Sebastian paused beside the stall, the warm odor of eel pies rising from the tray before him. “You mean Madame Sauvage?”
“Aye. Came back just last night, she did. Got a big gash on the side o’ her head-just here.” She tilted her head and put up a hand encased in a darned wool glove to touch the matted gray hair above her ear. “Says she don’t know who done it, but we all know.”
“Oh? Who’s that?”
“That cabinetmaker, Bullock! That’s who. Any fool can see that.”
“You mean the man who holds her responsible for the death of his brother?”
“That’s right.”
“And how, precisely, does he blame her for the death of a man who succumbed to gaol fever?”
“She’s the one accused Abel Bullock of murder, she did.”
“Whom had he murdered?”
“His own wife, that’s who. Mattie was her name. Now, I’m not sayin’ she were anythin’ like an angel-she had a tongue on her could blister the hide off a mule, and she was a bit too fond of the gin, if ye know what I mean? But then, what woman wouldn’t be, if’n she had to put up with the likes of Abel Bullock?”

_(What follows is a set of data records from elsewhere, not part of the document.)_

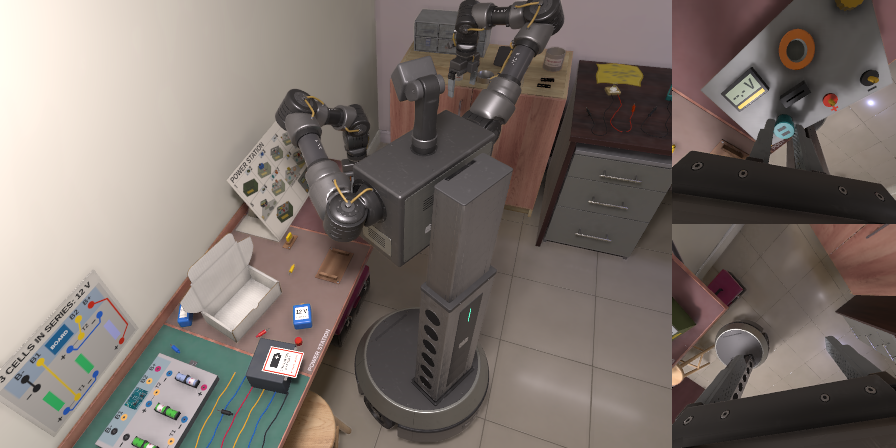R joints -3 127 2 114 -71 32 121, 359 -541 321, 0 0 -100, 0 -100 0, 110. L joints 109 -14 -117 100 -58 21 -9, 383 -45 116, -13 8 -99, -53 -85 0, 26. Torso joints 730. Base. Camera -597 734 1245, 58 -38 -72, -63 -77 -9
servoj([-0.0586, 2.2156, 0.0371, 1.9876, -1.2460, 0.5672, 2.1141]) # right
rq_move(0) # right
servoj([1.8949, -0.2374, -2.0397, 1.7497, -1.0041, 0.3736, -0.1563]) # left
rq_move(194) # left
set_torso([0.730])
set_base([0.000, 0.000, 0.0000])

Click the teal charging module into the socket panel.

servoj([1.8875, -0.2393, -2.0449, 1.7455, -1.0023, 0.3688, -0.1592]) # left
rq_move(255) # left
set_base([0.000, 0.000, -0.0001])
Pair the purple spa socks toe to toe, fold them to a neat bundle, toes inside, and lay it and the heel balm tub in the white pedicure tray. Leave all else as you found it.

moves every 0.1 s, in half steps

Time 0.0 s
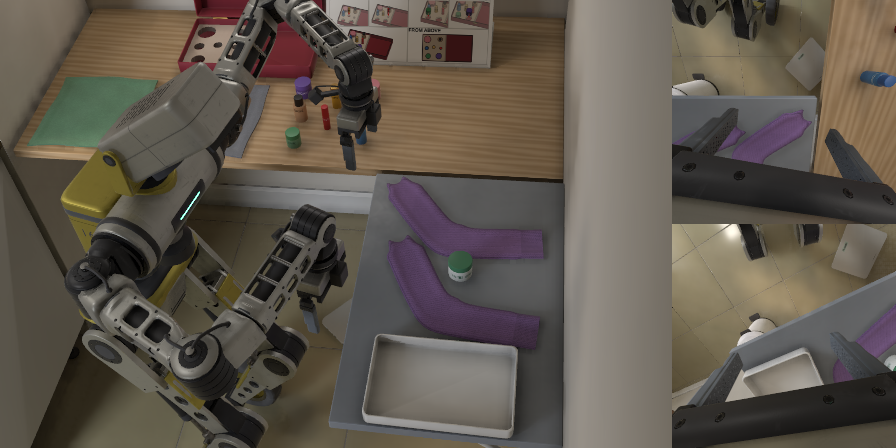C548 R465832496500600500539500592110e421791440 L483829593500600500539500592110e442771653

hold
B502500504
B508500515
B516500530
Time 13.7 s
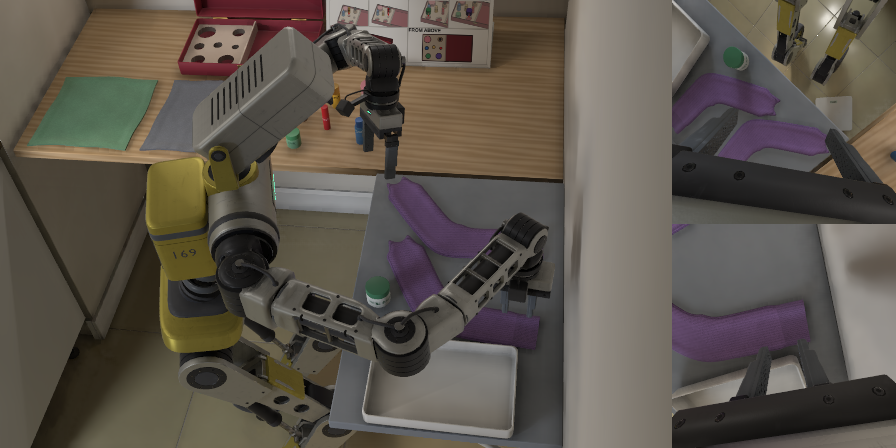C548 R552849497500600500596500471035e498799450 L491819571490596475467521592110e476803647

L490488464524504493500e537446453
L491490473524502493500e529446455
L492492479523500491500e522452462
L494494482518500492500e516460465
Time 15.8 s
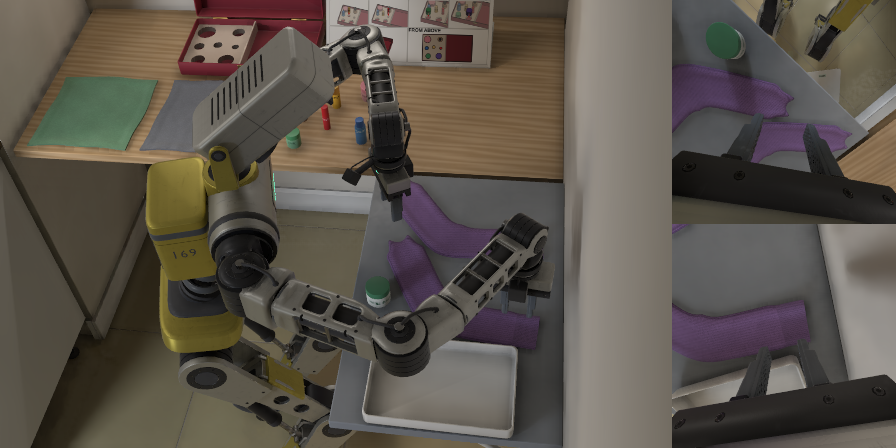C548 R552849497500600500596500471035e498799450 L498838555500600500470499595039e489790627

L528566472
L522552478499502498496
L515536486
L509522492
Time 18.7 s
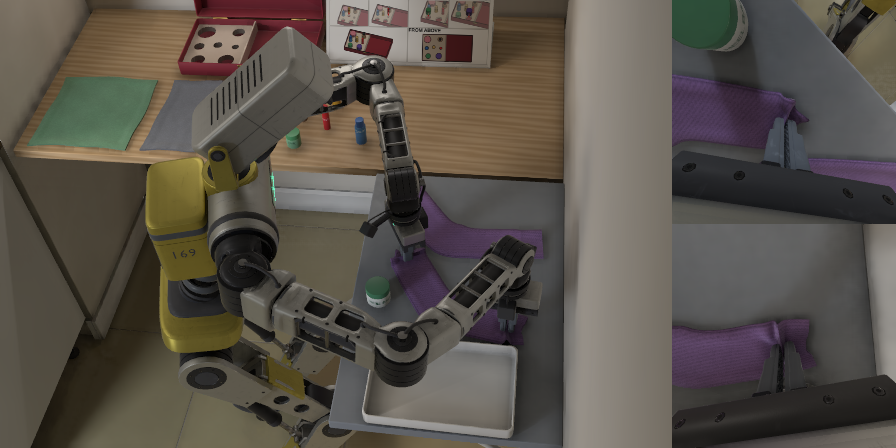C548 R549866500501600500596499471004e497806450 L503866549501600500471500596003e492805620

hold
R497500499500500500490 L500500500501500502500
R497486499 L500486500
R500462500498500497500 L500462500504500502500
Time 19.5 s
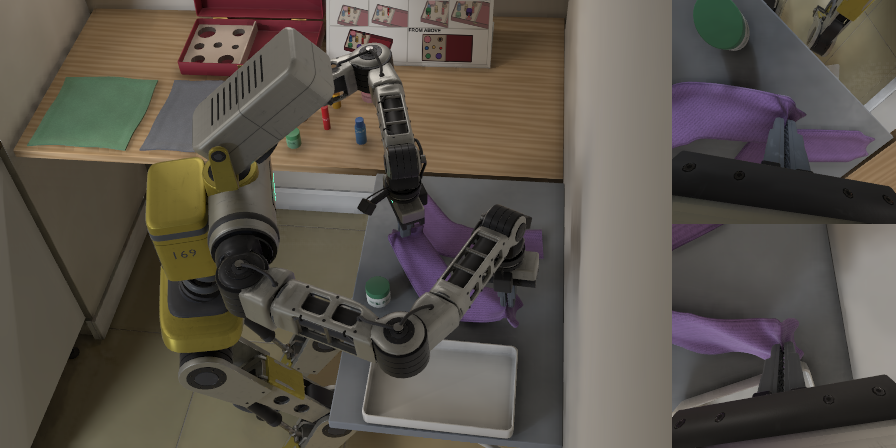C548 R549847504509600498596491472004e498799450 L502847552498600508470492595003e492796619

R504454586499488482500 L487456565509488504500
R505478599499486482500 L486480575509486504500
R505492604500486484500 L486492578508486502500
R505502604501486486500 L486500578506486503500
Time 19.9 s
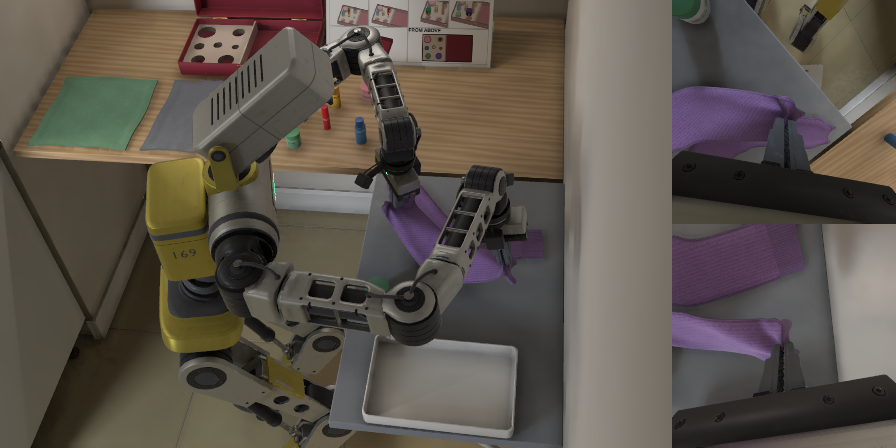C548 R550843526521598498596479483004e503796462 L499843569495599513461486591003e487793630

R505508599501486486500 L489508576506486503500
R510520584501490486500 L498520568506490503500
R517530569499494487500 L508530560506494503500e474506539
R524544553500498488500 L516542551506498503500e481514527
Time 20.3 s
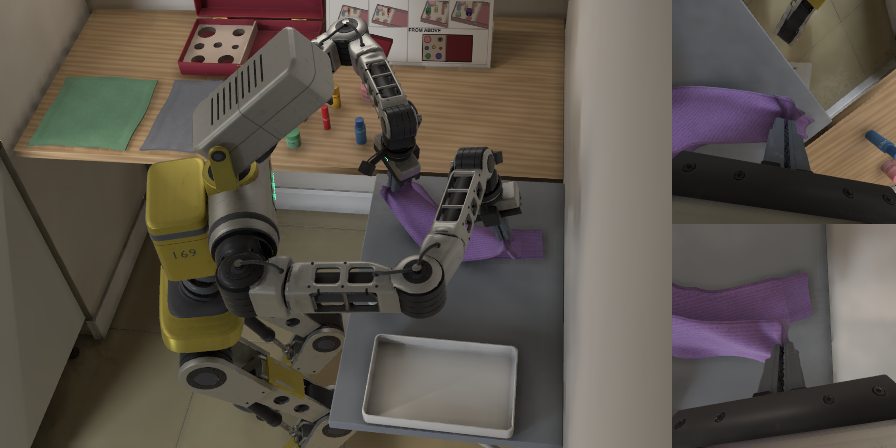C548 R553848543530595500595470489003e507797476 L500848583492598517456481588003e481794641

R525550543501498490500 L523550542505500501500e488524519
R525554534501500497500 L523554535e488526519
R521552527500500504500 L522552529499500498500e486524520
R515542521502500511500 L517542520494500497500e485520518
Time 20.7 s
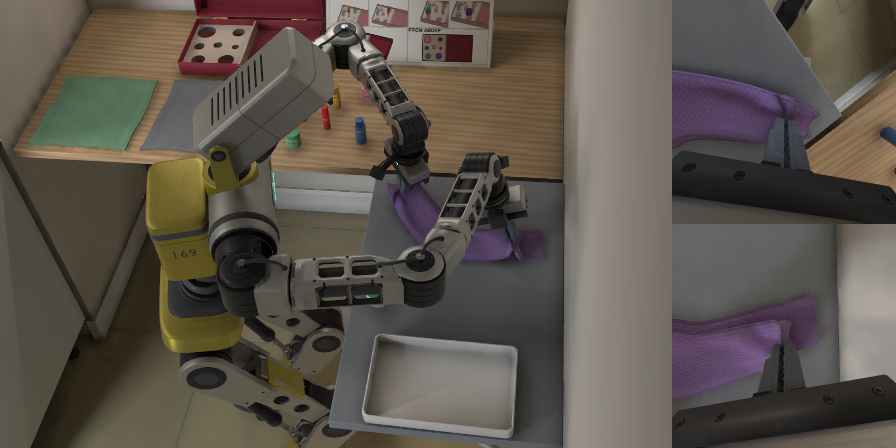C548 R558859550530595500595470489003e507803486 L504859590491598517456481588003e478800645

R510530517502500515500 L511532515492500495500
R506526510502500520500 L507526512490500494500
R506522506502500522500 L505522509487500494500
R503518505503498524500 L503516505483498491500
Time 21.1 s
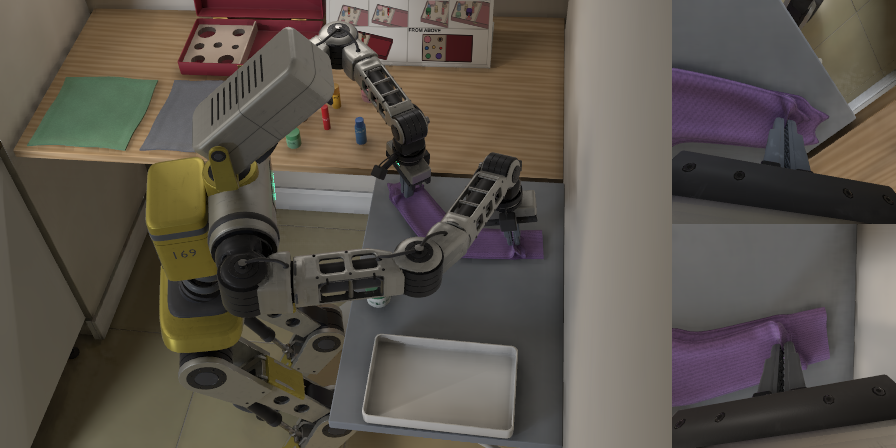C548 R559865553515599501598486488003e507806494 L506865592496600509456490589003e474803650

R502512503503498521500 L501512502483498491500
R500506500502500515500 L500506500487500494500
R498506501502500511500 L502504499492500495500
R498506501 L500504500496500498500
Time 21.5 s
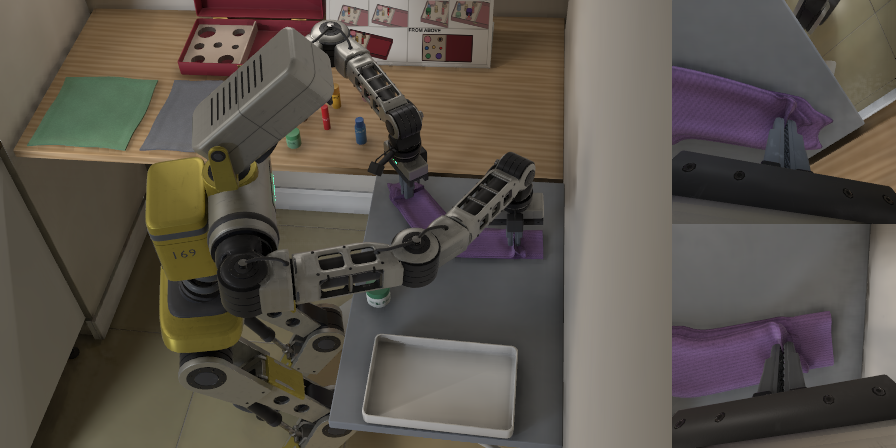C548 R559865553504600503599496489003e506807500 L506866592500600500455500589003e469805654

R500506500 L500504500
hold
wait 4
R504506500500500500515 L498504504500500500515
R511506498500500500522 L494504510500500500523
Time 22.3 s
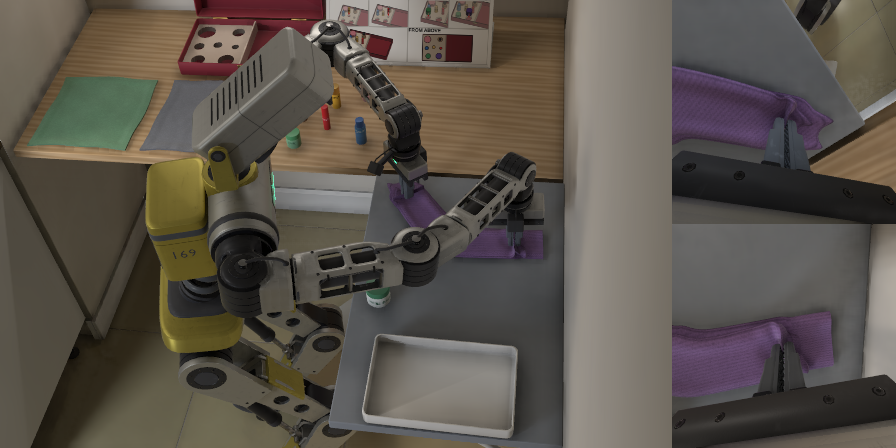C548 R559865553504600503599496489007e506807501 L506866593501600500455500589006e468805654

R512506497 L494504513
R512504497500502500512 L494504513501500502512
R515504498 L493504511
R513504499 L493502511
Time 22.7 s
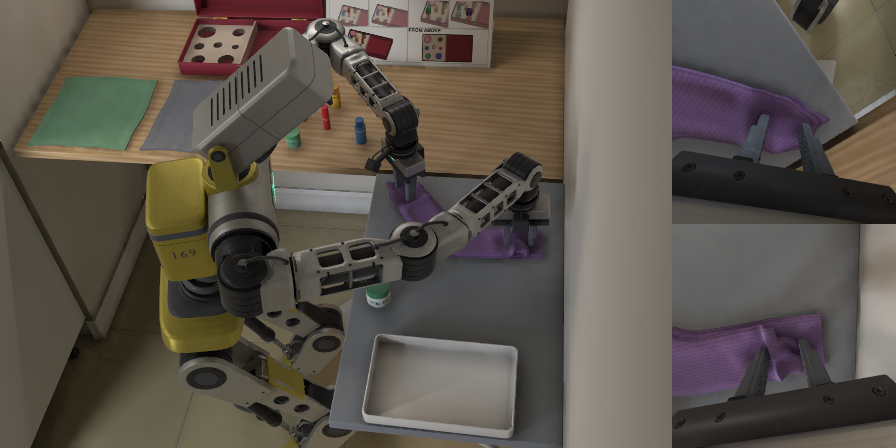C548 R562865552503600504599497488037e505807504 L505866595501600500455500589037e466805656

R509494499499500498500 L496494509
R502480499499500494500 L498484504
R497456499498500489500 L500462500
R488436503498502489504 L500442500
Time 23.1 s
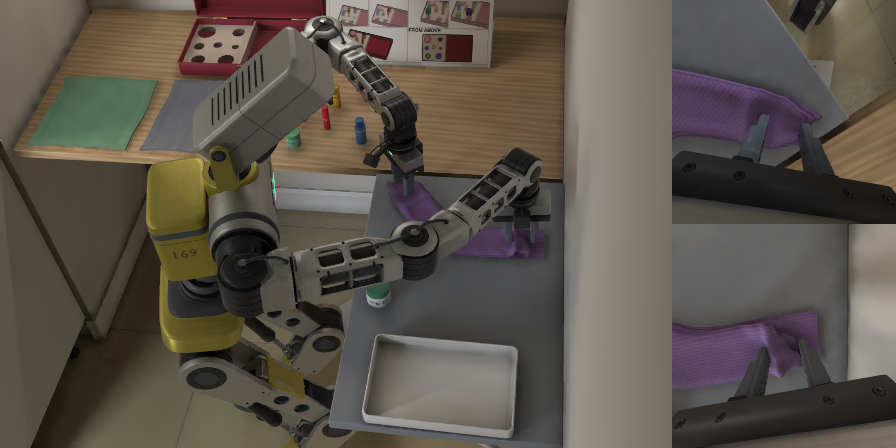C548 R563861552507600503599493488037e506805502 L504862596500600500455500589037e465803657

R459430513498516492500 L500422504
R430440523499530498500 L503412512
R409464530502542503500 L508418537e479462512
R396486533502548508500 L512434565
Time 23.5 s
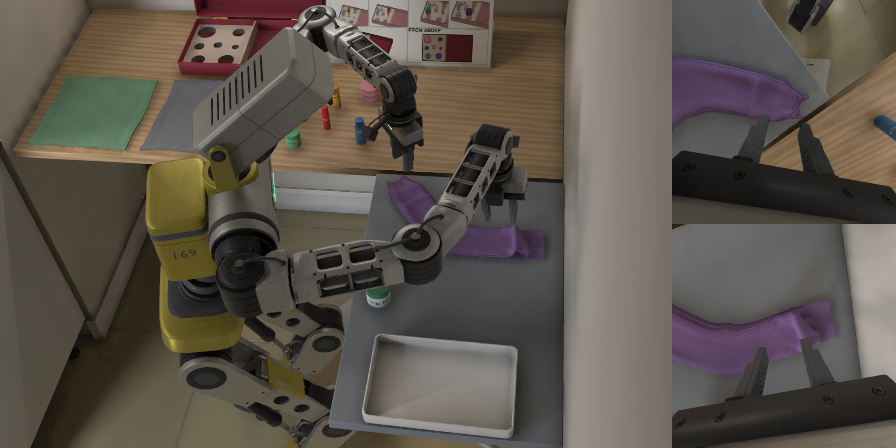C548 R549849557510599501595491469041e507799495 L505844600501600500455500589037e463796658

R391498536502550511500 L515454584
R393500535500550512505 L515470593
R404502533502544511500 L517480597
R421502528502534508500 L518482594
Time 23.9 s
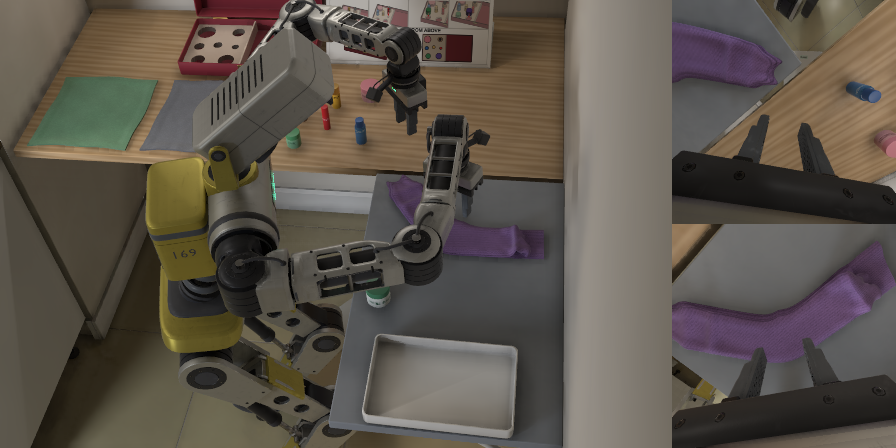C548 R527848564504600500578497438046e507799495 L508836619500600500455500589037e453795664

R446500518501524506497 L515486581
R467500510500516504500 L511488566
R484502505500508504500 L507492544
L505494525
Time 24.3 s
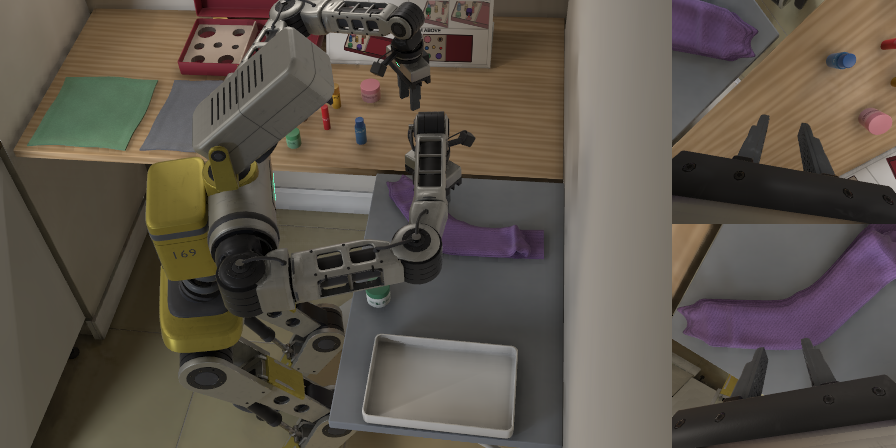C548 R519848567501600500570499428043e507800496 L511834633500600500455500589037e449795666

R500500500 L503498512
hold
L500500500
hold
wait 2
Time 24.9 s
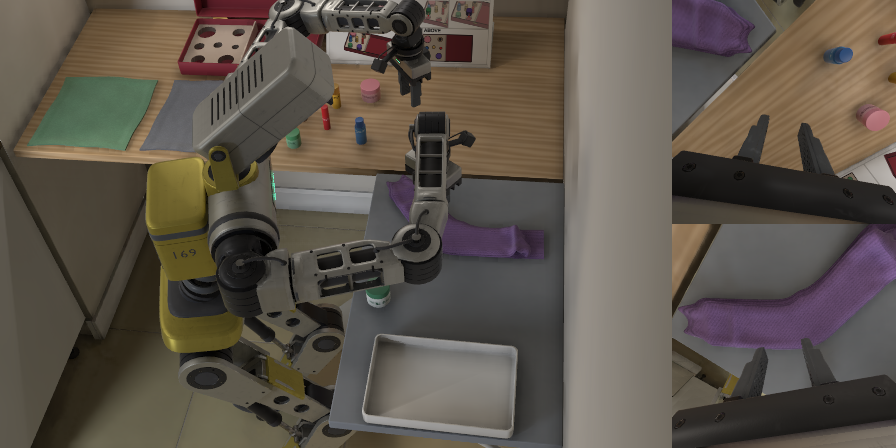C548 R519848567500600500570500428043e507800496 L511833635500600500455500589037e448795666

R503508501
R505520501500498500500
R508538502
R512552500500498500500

“What happened?” Sebastian asked.
“Mattie come to Madame Sauvage one night maybe three, four weeks ago. A sight she was, with both eyes black and a split lip and hurtin’ so bad she could hardly walk. Madame Sauvage had delivered Mattie’s last babe, ye see, so I guess Mattie figured she could trust her. Claimed she’d tumbled down the stairs, but any fool could take one look at her an’ see she’d been worked over by a man’s fist. Kicked her too-right in her belly. Madame Sauvage did what she could, but some things can’t be fixed. Died, she did. Somethin’ ruptured inside her.”
“There was an inquest?”
“Aye. Problem was, the Bullock brothers, they both swore she’d fallen down them steps. And though there was plenty what heard her screaming an’ Abel cursin’ her and hittin’ on her, folks was too scared to step forward and say it.”
“Afraid of the Bullock brothers, you mean?”
The woman dropped her voice and leaned forward, her eyes opened so wide he could see the white rimming her gray irises. “Mattie weren’t the first them two ’ave killed.”
“So what happened?”
“Madame Sauvage come forward. Said there weren’t no doubt but what Mattie’d had a beatin’, and that before Mattie breathed her last, she said her husband had done it.”
“And the coroner believed her?”
“She was real persuasive, she was. They committed Abel to Newgate to stand trial. Not for manslaughter, but murder.”
“He died of gaol fever before he came to trial?” asked Sebastian, his head tipping back as he studied the attic windows in the Dutch-like roofline of the corner house.
“He did. And ever since, Sampson Bullock’s been telling anyone who’ll listen that he’s gonna make her pay. He says-” She broke off, her mouth sagging open, her head turning as a low rumble reverberated across the square.
Sebastian saw a flash of light behind the windows on the fourth floor of the corner house. A concussive blast shattered the morning calm, splintering windows and sending roof tiles and singed rafters exploding upward on a massive white plume of billowing smoke.
Then a hail of gritty dust and glass and burnt debris rained down on the screaming crowd in the square.